Rudyard Kipling’s collection The Seven Seas (1896) contains the poem ‘The Three-Decker’, whose third verse is as follows:
By ways no gaze could follow, a course unspoiled of cook,
Per Fancy, fleetest in man, our titled berths we took
With maids of matchless beauty and parentage unguessed,
And a Church of England parson for the Islands of the Blest.
The first couplet of this verse is made up of puns on the names of late 19th-century tourist agencies and operators, as described in my answer to Peter Shor’s question. But while researching this answer I noticed that editions of The Seven Seas have different text for this couplet. The original British edition (Methuen and Co., London, 1896) gives the version quoted above (page 135). But the U.S. edition (D. Appleton & Company, New York, 1897) gives this verse as follows (page 119):
Carambas and serapés we waved to every wind,
We smoked good Corpo Bacco when our sweethearts proved unkind;
With maids of matchless beauty and parentage unguessed
We also took our manners to the Islands of the Blest.
Several features of the replacement couplet are unsatisfactory or puzzling:
Waving serapés (Spanish–American shawls) makes sense, but waving carambas does not. Caramba! is a Spanish minced oath, so waving it requires a very loose sense of the word “wave” (or else it is surprisingly rude: caramba is a euphemism for carajo meaning penis).
Kipling’s poem constructs an extended conceit between the Victorian three-volume novel (known as a three-decker) and a ship with three decks. Thus the ship is populated with tropes from these novels: “stolen wills for ballast and a crew of missing heirs” and so on. But considered as literary tropes, carambas and serapés seem to belong to Western fiction rather than Victorian melodramas.
“Corpo Bacco” looks like Italian for “body [of] Bacchus”, presumably an oath (compare perbacco), but in the context of the replacement couplet it seems to be a kind or brand of tobacco. Is this some kind of joke?

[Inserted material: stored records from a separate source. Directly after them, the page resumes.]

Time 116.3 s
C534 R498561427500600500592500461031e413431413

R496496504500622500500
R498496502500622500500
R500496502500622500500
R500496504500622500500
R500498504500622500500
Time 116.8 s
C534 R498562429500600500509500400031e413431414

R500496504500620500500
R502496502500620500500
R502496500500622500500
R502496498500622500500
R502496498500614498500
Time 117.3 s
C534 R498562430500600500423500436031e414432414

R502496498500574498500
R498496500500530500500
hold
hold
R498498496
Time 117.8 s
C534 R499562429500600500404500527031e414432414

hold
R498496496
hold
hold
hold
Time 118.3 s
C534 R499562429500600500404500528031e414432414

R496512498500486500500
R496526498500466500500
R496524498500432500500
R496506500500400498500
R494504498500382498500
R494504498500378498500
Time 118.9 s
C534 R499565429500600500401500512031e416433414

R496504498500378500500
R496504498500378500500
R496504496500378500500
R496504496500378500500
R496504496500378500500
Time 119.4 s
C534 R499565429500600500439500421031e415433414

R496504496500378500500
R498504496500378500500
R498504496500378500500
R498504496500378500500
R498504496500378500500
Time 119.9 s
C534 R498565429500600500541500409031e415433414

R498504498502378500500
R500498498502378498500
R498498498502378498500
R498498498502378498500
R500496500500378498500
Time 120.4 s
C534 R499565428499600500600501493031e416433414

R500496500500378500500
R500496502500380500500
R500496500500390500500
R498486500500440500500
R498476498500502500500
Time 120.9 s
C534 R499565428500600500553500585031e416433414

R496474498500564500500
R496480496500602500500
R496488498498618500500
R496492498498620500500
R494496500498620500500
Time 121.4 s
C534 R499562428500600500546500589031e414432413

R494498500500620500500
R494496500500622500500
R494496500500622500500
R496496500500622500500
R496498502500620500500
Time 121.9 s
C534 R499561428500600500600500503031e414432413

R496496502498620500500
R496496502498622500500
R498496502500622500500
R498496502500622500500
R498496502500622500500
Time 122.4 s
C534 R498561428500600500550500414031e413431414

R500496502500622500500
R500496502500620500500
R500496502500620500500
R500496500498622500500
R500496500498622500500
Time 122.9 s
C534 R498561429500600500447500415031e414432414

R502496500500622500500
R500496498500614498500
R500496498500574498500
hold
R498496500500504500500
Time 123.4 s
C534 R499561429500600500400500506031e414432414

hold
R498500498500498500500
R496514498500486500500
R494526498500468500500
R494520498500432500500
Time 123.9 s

If you search on Google Books for the phrase “Corpo Bacco”, there are (discounting duplicates) only two hits: Kipling’s poem in its U.S. edition, and the poem ‘Camp Song’ from The New Monthly Magazine for May 1853, signed ‘G.W.T.’ (perhaps George Walter Thornbury?):
Corpo Bacco! how we battled,
Camped and marched the wide world over.
Caramba! I’m like the Calmuc,
In my own land but a rover.
Can it be a coincidence that here we have caramba too?
A footnote explains that the italicized phrases in the poem are “oaths of all languages, picked up by the mercenary in different countries.” So in this poem “Corpo Bacco” and “Caramba!” make perfect sense: they are oaths picked up in Italy and Spain respectively. It looks to me very much as though the writer of the replacement couplet was pulling a prank by taking oaths from ‘Camp Song’ and sneaking them past the publisher by deploying them in misleading contexts.
My questions:
Who decided to change this couplet, Kipling or his U.S. publisher, and why? (Did they doubt that their U.S. readers would understand the puns?)
Did Kipling even write the replacement couplet, or is it editorial meddling? Was it common for editors to rewrite parts of poems like this?
Is there a connection to ‘Camp Song’ by ‘G.W.T.’?